A Stolen Picabia Painting Returned to the City of Nevers


Francis Picabia (1879-1953)
The River : Banks of the Douceline at Munot near La Charité-sur-Loire, 1906
Oil on canvas - 55 x 46 cm
Nevers, Musée de la Faïence
Photo : Sotheby’s

5/9/12 - Restitution - Nevers, Musée de la Faïence - Stolen from the Musée de la Faïence in Nevers on 12 January 1974, a painting by Francis Picabia entitled The River : Banks of the Douceline at Munot near La Charité-sur-Loire resurfaced in June 2011 during an auction in London. After joining the museum collections in 1935 thanks to a donation by Victor Bossuat, it was taken at the same time as Suzanne Valadon’s The Chestnut at Ségalas but recovered in Paris a few months later while the Picabia had probably left French soil. The story behind this painting is all the more surprising as it appeared at auction several times without ever being noticed as being stolen.
In fact, it was offered at Sotheby’s on 1st July 1987 - its title slightly altered (The Landscape instead of The River - then again at Christie’s in 1988, before reappearing at Sotheby’s New York on 8 May 2008, notably with a certificate of authenticity from the Comité Picabia, purchased in private agreement (since the canvas had remained unsold). Finally, during an auction organized in London, it was pointed out as being stolen by an expert from the Comité Picabia which had overlooked it earlier. Of course, it is well known the artist had a prolific production and that his first Impressionist style resembles that of many others. The city of Nevers therefore claimed the painting which was officially restituted by Sotheby’s this morning and will be presented at the Palais ducal during the Journées du Patrimoine on 15 and 16 September. No information was disclosed concerning the indemnity paid to the owner of the painting.
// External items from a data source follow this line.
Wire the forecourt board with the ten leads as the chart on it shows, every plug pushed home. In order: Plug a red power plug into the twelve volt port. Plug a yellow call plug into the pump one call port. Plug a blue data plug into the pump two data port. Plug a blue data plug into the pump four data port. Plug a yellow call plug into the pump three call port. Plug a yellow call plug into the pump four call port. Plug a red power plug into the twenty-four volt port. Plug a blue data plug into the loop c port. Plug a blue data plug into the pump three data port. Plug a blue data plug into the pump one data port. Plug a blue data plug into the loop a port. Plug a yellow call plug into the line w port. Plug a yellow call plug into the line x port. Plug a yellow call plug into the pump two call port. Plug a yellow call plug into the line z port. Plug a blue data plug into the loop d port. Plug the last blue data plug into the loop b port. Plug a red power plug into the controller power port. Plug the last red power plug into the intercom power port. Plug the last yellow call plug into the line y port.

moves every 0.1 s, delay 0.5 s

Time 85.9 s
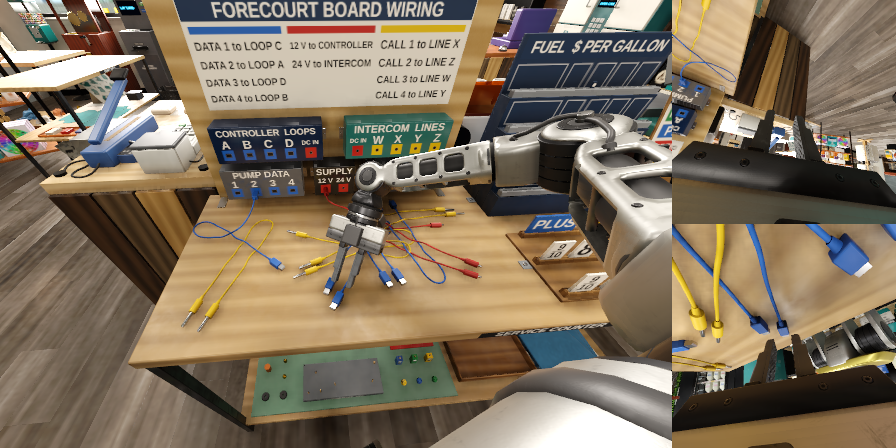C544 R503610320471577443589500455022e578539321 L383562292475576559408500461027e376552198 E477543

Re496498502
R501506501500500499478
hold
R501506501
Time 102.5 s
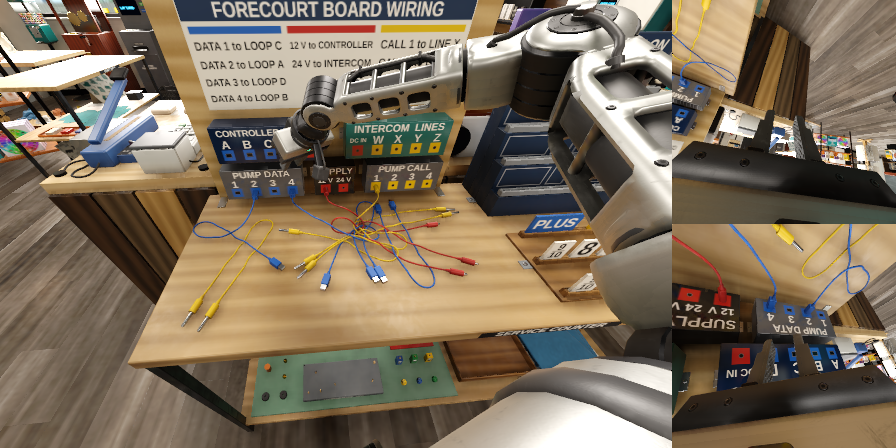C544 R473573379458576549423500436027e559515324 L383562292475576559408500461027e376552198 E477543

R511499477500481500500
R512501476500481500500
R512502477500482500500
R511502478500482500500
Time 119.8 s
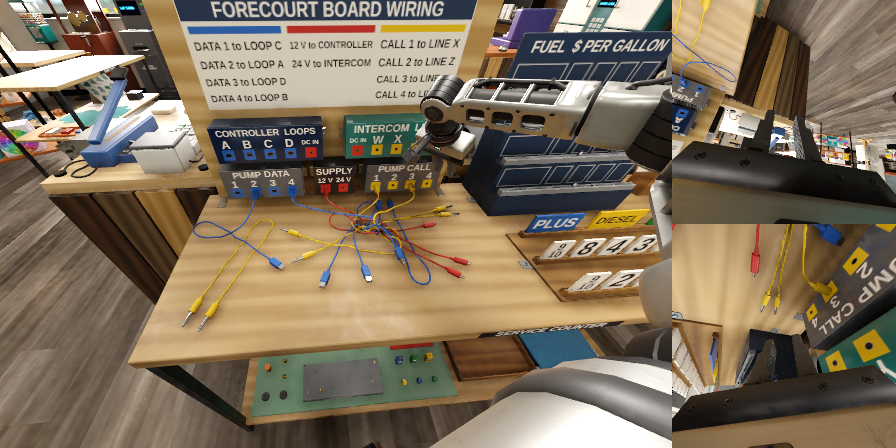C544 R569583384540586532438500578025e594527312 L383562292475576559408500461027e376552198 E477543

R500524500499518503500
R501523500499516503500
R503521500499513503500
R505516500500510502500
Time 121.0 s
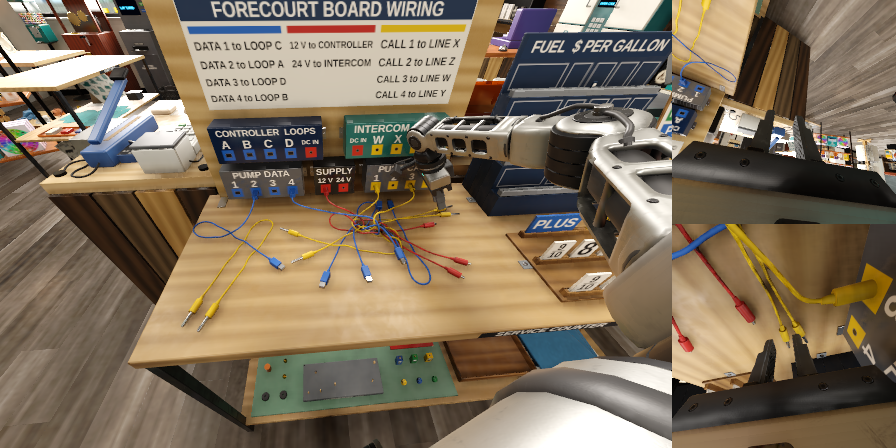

The work was not listed in the Art Loss Register, one of the most important databases in the world for stolen works which provides an image as well as the name of the artist and title of the work but requires payment to consult. However, it seems particularly strange that this work was not included in the Interpol database which is simple to access and free of charge [1] (see here), nor in the TREIMA base created in 1995 under the authority of the OCBE ; thefts before a certain date however, including the painting from Nevers, are not yet listed. Guillaume Cerutti regrets notably - and we had also expressed our own concerns here as well - that the information on TREIMA is not accessible directly to art market professionals ; finally, he insisted on the need for public authorities and private individuals to cooperate in establishing an updated database with information provided by all parties, allowing for a truly efficient system for finding stolen works whose appearance on the market offers few possibilities to owners for recovering their property. We all remember the Degas which was not mentioned in Interpol listings...
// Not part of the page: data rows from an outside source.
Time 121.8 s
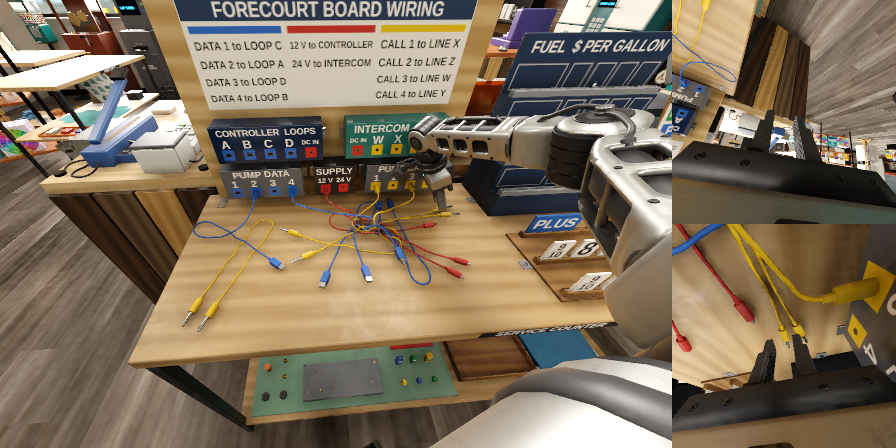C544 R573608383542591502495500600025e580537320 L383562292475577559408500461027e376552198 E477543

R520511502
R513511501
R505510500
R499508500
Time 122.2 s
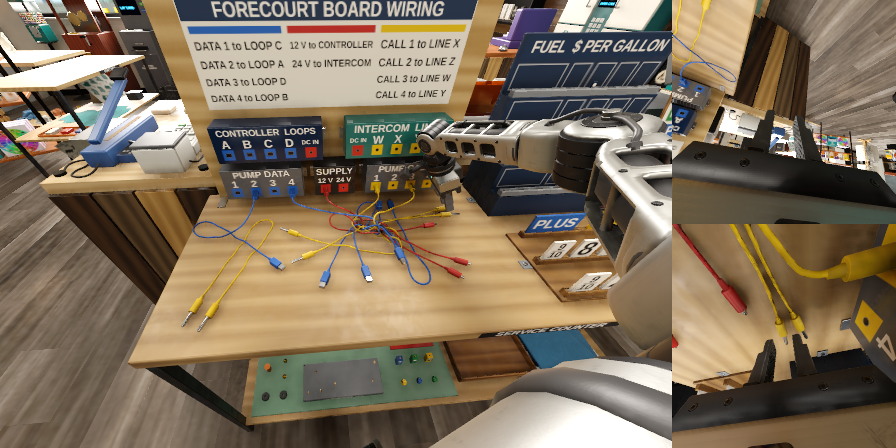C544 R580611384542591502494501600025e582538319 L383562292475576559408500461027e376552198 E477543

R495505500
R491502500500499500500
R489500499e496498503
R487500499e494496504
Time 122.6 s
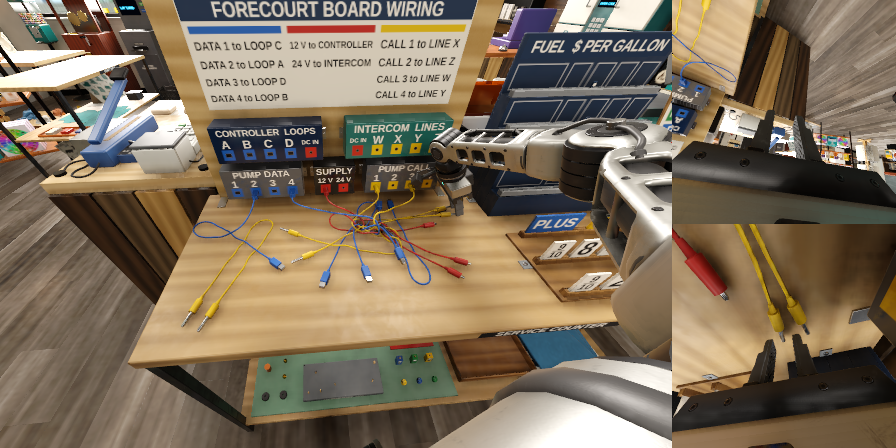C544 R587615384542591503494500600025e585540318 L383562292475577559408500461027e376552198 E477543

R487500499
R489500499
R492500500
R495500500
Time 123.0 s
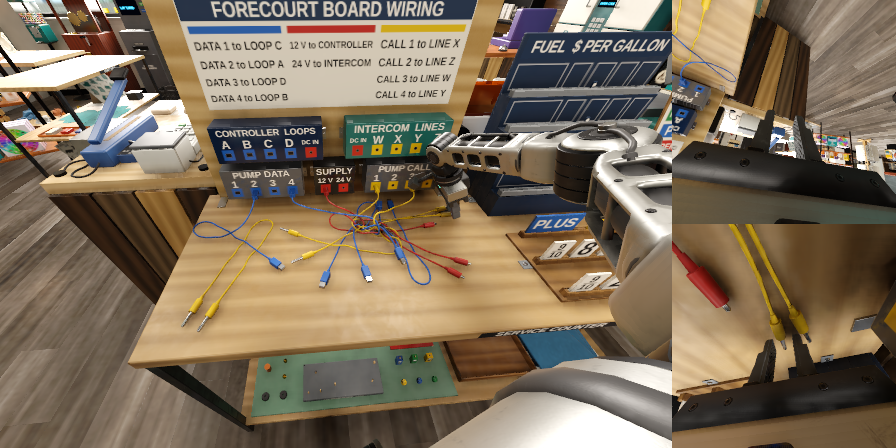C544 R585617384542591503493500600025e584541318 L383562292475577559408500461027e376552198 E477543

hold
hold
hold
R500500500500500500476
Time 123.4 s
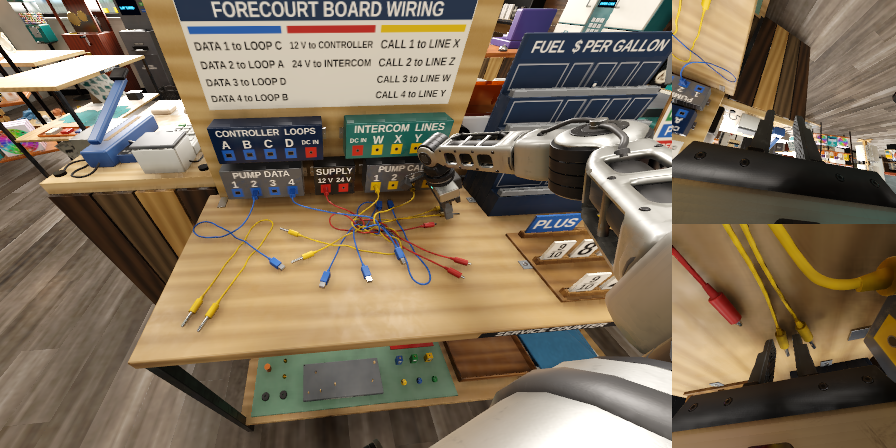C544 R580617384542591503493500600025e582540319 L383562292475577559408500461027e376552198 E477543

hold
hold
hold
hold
This Nevers landscape painted in 1906 belongs to the artist’s Impressionist period which, between 1902 and 1908, was influenced by the works of Sisley and Pisarro, long before he became a figure of the Dadaist and Abstract movements. His production at the time was well received although art historians today see it in a more critical light, as in the case of Arnauld Pierre [2] who writes that "Picabia, a belated rather than a late Impressionist, follows in Camille Pisarro or Alfred Sisley’s footsteps, repeating their motifs and appropriating their manner. [...] Many of the so-called Impressionist canvases by Picabia play instead, quite adroitly, with the possible confusion between a tribute, an allusion and a pure and simple misuse. adding that the painter recycles processes "by applying in fact a great deal of virtuosity, and, depending on the circumstance, drew from a large stock of images which were then becoming stereotypical of Impressionist landscapes."


Bénédicte Bonnet Saint-Georges, mercredi 5 septembre 2012


Notes

[1] Users must however register with Interpol before consulting.

[2] Arnauld Pierre, "La peinture est-elle un art ? Picabia et la photographie,les sources d’un problème.", Etudes photographiques, n° 5, November 1998.